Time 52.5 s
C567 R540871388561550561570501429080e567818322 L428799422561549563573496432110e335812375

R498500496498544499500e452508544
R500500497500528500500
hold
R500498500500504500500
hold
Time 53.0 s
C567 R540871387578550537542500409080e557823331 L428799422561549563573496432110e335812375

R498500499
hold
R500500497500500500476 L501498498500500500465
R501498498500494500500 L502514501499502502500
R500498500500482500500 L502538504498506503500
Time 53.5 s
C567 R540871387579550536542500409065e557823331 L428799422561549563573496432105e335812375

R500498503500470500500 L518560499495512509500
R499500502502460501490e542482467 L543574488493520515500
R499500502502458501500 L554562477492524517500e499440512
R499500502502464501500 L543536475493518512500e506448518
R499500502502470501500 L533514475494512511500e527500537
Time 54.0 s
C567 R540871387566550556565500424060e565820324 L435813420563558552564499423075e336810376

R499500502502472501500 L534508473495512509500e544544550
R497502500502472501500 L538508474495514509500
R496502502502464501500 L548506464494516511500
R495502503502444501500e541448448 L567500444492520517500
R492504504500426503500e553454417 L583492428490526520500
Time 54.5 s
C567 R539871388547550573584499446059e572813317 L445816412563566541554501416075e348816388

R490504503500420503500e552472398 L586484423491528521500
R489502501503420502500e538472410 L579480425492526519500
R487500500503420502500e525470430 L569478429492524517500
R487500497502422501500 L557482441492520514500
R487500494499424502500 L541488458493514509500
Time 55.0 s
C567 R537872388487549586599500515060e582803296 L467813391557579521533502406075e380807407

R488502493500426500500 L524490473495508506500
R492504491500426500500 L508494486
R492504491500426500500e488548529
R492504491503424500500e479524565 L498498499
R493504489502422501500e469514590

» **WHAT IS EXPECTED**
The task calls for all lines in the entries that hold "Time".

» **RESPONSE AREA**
Time 52.5 s
Time 53.0 s
Time 53.5 s
Time 54.0 s
Time 54.5 s
Time 55.0 s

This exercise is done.